Reza, sahabatnya, duduk di seberang Laila, sambil menyeruput kopinya dengan santai,”Jadi, berapa banyak orang yang sudah kau bikin depresi hari ini?” Ia bertanya sambil tersenyum lebar, seolah-olah sedang menanyakan hal paling normal di dunia. Matanya berkilat nakal, tahu betul bahwa pertanyaannya akan membuat Laila berpikir sejenak. Reza selalu punya cara untuk menyelipkan komentar yang tajam dengan candaan yang ringan, seolah mengukur berapa banyak “korban” yang jatuh akibat kehidupan digital Laila yang tampak sempurna. Baginya, ini bukan tentang menghakimi, melainkan lebih seperti menghitung poin dalam permainan yang tak ada akhirnya—permainan di mana foto brunch dan selfie sempurna menjadi alat ukur kebahagiaan orang lain. Reza menikmati momen itu, menunggu reaksi Laila, yang tentu saja, akan menambah poin di sisi hiburan sore ini.

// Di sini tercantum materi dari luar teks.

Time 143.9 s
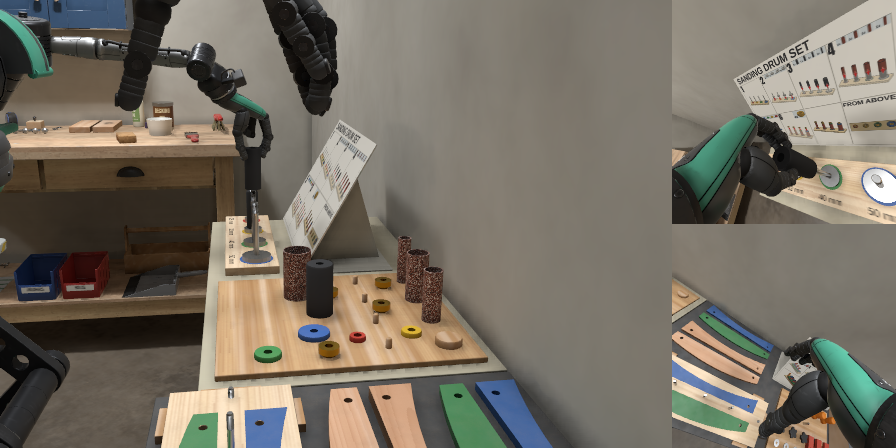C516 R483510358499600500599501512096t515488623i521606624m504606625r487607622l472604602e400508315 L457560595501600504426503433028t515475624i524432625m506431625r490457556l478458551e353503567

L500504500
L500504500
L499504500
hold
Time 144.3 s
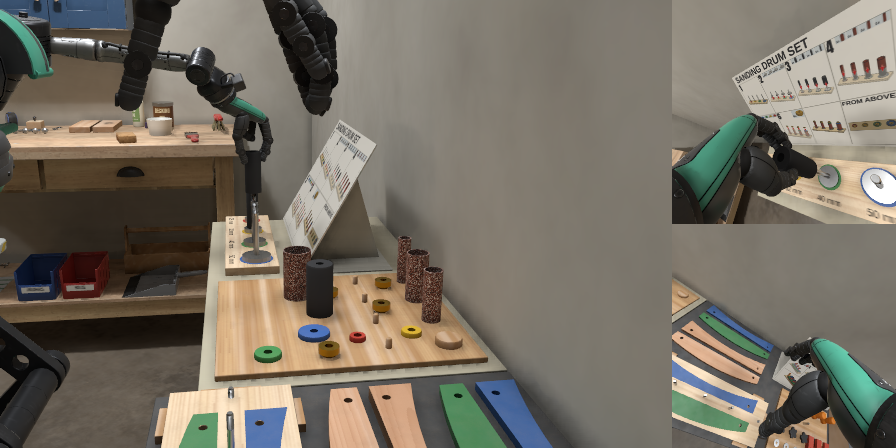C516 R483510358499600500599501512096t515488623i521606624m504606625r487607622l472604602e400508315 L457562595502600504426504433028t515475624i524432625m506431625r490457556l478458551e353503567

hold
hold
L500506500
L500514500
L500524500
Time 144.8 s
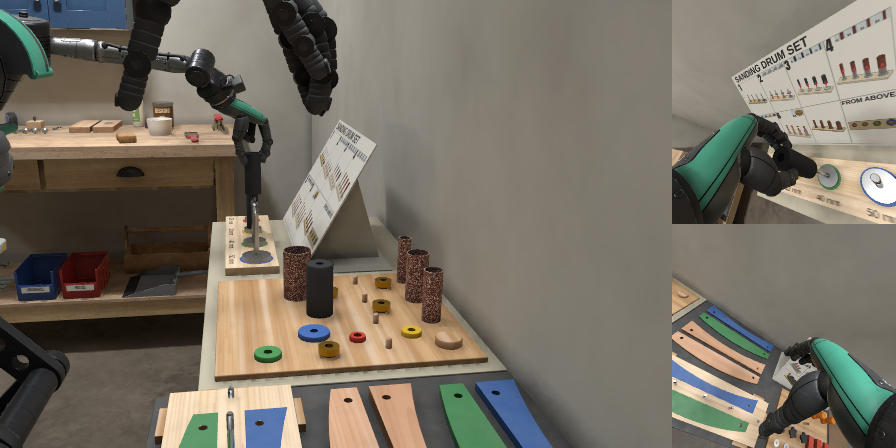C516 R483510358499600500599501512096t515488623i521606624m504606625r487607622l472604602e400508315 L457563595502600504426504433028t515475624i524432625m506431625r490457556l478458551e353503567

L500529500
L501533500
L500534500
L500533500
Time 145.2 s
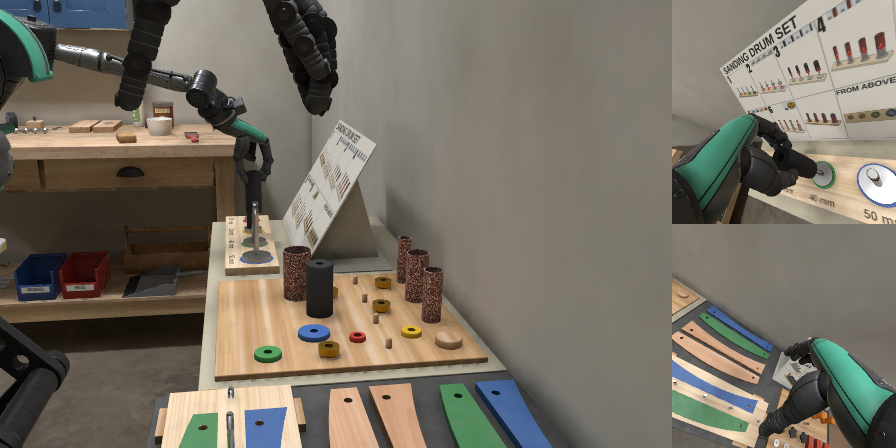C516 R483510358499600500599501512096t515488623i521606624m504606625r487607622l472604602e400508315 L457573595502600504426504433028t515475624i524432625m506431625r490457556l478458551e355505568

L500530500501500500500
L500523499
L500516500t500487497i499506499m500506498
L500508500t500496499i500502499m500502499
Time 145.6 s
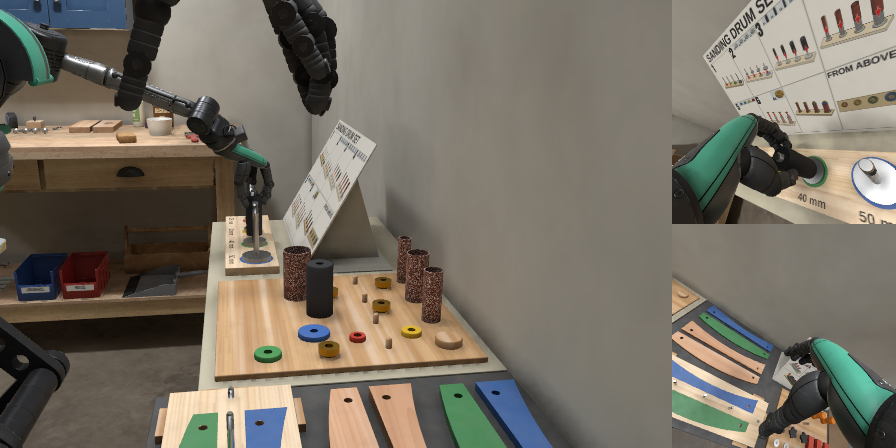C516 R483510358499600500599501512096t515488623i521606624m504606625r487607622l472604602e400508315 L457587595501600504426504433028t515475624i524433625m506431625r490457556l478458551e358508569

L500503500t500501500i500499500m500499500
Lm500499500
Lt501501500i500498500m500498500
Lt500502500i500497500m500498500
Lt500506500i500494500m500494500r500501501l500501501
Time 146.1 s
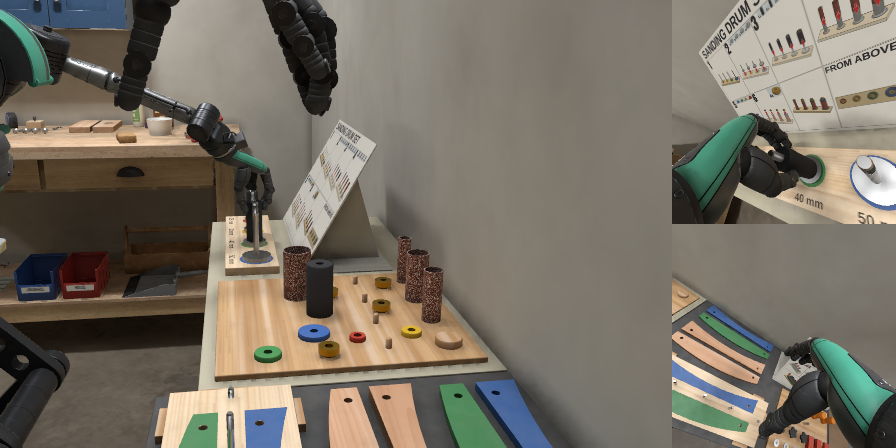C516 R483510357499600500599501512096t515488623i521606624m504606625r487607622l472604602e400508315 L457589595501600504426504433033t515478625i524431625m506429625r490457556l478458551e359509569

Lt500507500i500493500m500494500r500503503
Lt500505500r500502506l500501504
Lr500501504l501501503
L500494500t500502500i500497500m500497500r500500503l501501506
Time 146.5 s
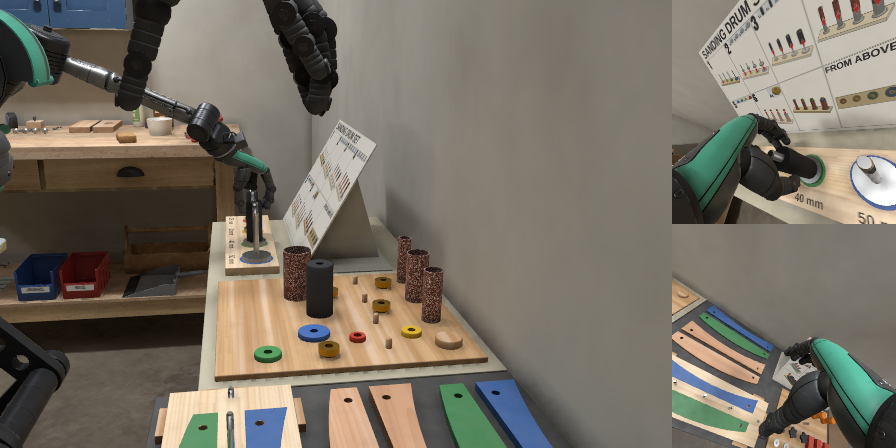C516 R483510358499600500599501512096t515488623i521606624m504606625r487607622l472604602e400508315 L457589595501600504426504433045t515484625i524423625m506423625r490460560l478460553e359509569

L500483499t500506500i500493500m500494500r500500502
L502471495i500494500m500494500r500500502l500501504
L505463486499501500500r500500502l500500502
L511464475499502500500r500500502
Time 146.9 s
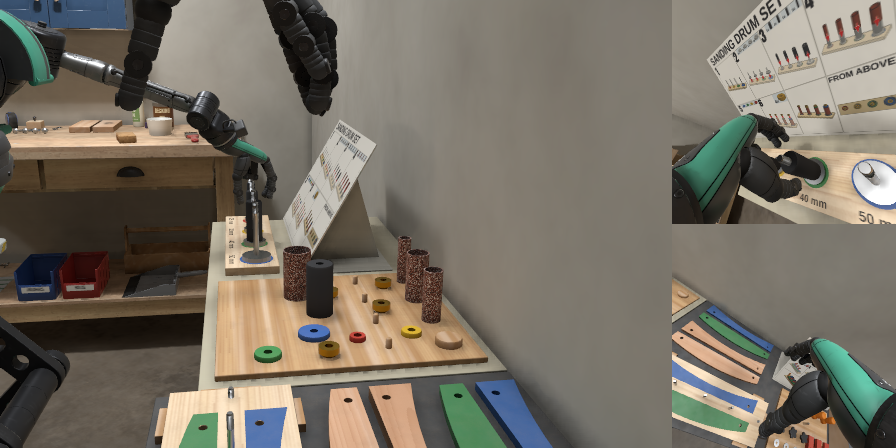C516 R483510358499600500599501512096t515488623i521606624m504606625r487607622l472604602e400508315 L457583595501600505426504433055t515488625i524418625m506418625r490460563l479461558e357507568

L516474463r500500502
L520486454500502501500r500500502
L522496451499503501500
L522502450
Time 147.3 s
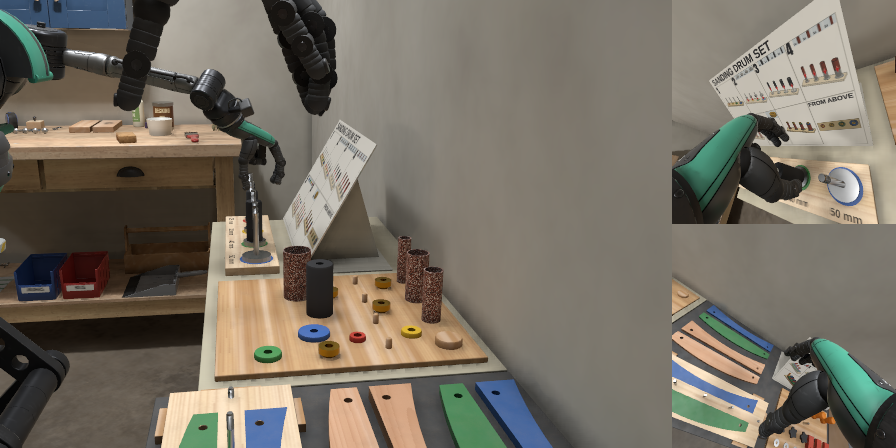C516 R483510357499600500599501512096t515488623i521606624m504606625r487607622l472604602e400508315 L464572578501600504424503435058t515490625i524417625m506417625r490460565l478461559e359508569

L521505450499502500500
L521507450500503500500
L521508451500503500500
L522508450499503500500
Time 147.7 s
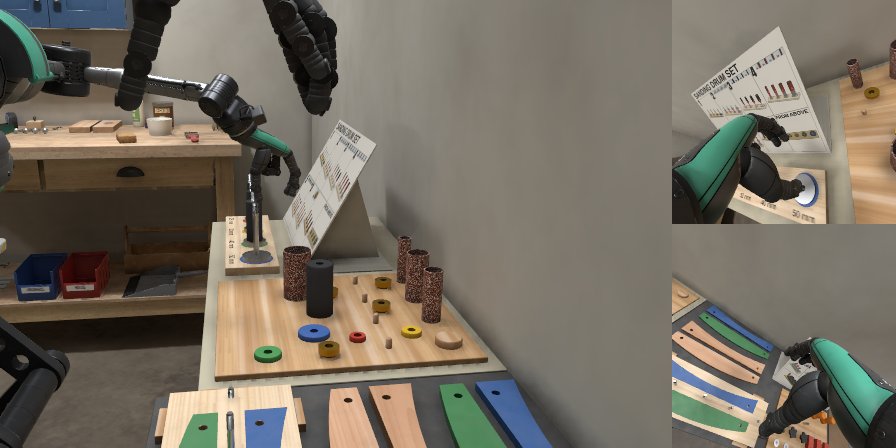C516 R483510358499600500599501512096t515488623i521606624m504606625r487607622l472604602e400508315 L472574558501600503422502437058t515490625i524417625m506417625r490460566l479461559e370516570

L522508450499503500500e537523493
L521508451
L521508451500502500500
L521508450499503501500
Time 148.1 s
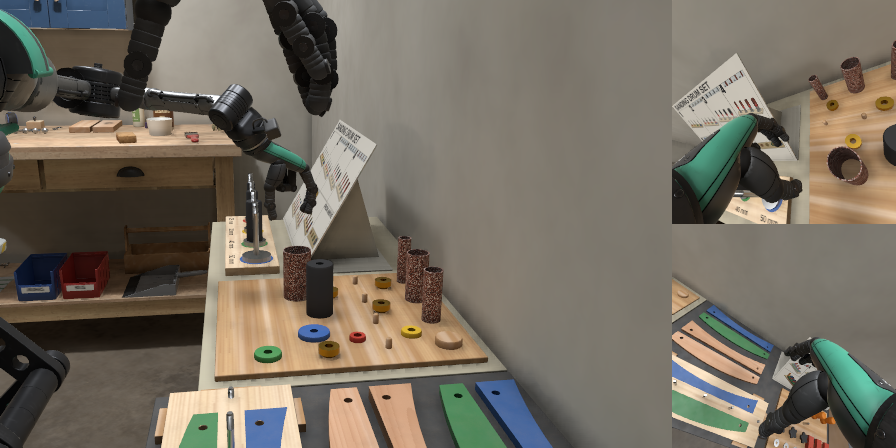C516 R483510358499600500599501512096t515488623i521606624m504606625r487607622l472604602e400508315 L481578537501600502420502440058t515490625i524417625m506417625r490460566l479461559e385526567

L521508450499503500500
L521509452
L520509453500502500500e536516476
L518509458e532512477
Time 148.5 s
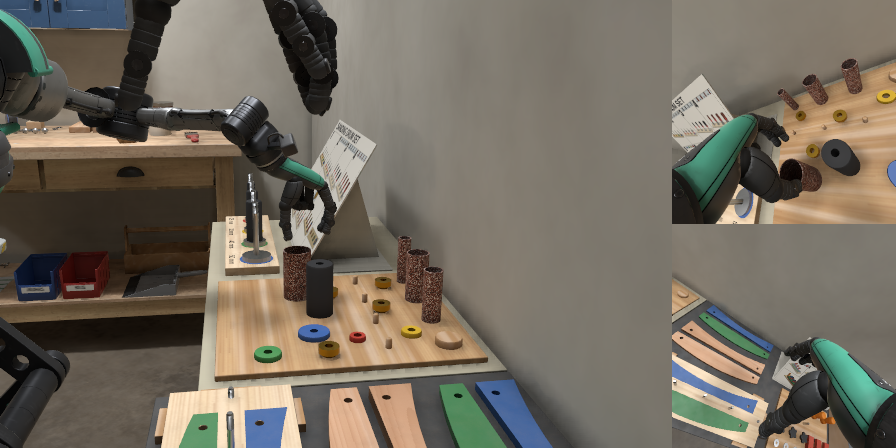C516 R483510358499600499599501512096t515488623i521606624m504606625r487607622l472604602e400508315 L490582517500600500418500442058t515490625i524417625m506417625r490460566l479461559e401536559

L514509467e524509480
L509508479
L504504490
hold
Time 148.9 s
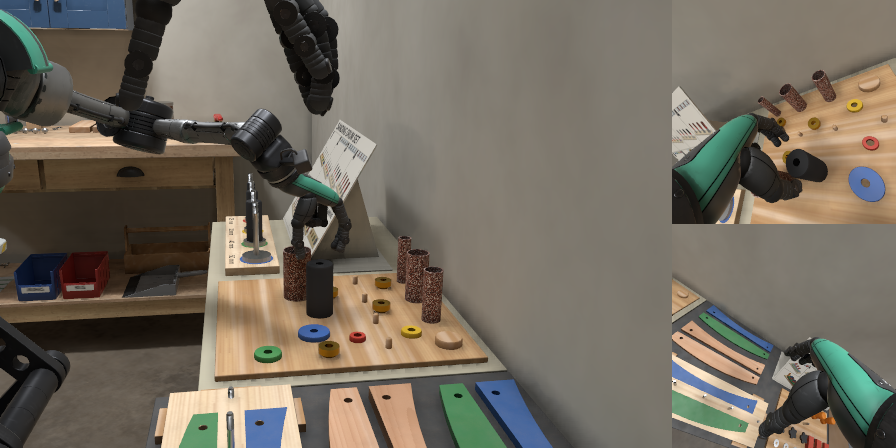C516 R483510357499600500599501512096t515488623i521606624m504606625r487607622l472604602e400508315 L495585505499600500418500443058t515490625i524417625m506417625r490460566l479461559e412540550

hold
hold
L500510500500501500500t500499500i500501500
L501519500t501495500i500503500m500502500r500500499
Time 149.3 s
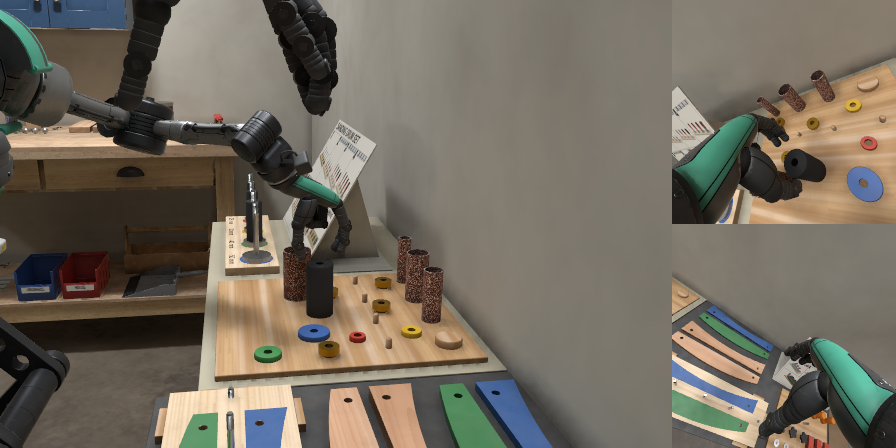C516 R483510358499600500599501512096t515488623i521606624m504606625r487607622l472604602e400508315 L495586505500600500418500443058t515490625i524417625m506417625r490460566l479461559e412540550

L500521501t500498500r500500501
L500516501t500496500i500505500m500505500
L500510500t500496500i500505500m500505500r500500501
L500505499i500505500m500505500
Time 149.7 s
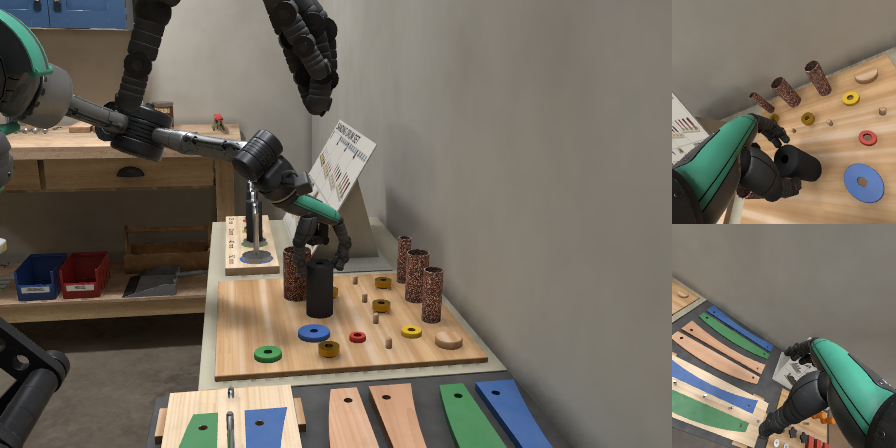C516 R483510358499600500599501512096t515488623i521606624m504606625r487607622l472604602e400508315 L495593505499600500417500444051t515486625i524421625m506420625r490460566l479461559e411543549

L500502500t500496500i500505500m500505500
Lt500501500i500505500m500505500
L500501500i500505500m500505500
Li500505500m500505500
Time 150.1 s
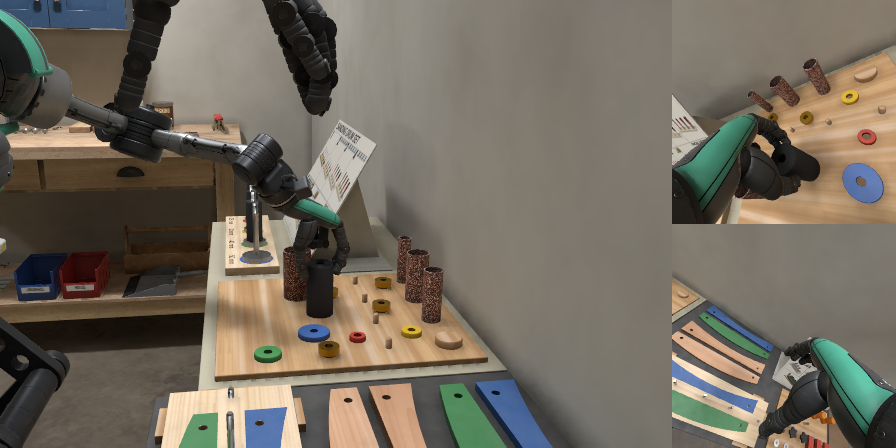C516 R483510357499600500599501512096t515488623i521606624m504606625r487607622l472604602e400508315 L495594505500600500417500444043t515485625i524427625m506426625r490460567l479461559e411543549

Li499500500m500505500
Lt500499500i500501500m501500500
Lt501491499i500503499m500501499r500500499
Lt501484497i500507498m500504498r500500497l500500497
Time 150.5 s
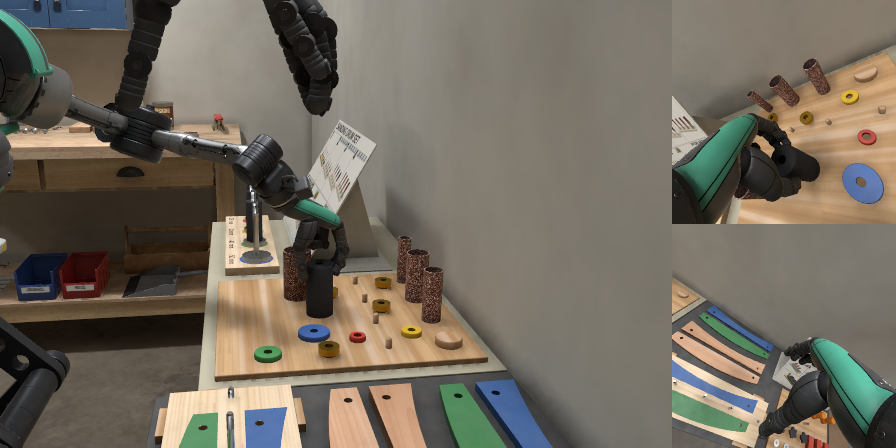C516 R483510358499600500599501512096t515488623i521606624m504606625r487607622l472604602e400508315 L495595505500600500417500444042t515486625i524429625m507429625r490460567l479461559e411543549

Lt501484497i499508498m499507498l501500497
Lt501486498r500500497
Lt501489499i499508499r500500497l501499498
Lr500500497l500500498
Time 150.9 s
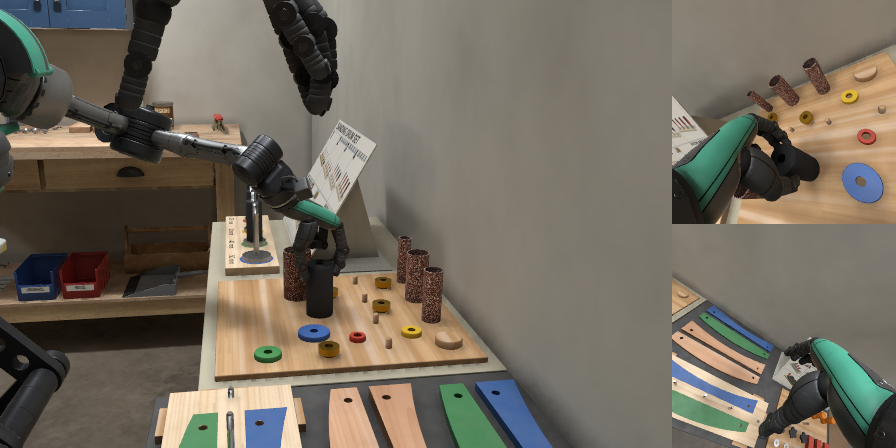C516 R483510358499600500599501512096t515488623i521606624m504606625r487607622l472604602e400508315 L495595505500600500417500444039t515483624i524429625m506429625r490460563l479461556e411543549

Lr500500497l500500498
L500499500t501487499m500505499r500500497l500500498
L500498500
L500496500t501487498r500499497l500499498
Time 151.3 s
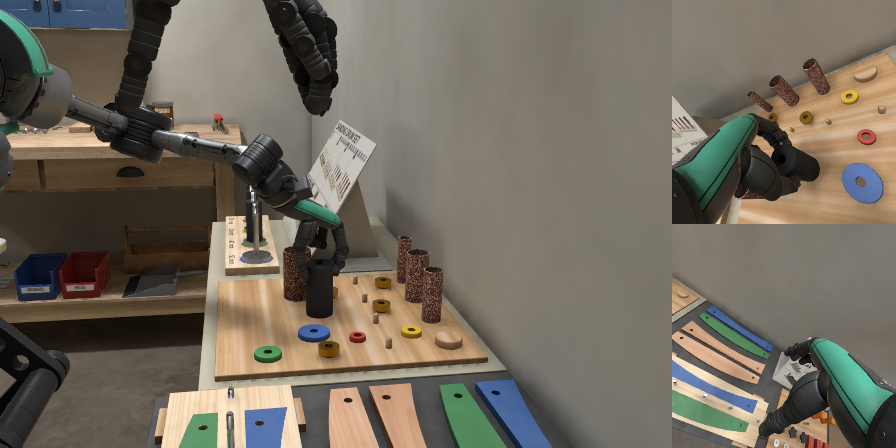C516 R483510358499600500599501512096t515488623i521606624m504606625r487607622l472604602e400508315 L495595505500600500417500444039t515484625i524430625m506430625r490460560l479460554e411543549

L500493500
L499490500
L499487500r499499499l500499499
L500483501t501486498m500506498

“Hah? Maksud kamu?” Laila terkejut, lalu tertawa.
“Kamu tahu, kan? Setiap foto sempurnamu itu, bisa bikin orang-orang di luar sana merasa hidup mereka nggak ada artinya,”jelas Reza.
Sambil tertawa keras, Laila membalas,”Oh, ayolah, Reza. Jangan dramatis gitu deh! Itu kan cuma sosmed. Semua orang juga tahu, kalau hidup nyata mah lebih mirip laundry kotor daripada filter Instagram. Semua orang tahu kalau hidup nyata nggak sesempurna itu, Za.”
Reza menatap serius Laila dengan tajam,”Tapi, nggak semua orang bisa bedain, Laila. Contohnya kamu sendiri. Kamu mulai kehilangan batas antara kenyataan dan dunia maya.” Reza menggelengkan pelan kepalanya, seolah sedang mengamati sebuah eksperimen sains yang baru saja gagal. “Hari ini kamu mungkin masih bisa bedain mana kopi asli dan mana yang cuma boomerang, tapi kalau terus begini, jangan-jangan sebentar lagi kamu bakal mulai nanya ke Google Maps buat cari lokasi dapurmu sendiri.” Reza melanjutkan, dengan suara yang penuh dengan keprihatinan terselip rapi di balik senyuman, Reza berkata,”Serius deh, Laila, kadang aku heran, kamu ini lagi nge-post status, atau justru statusmu yang nge-post kamu? Kayaknya algoritma udah jadi teman kencan barumu, dan yang lebih parah lagi, dia nggak pernah ngajak kamu kencan keluar. Hati-hati, Laila, dunia maya itu seperti penyelaman tanpa tabung oksigen—nggak ada pintu keluar darurat di sana!”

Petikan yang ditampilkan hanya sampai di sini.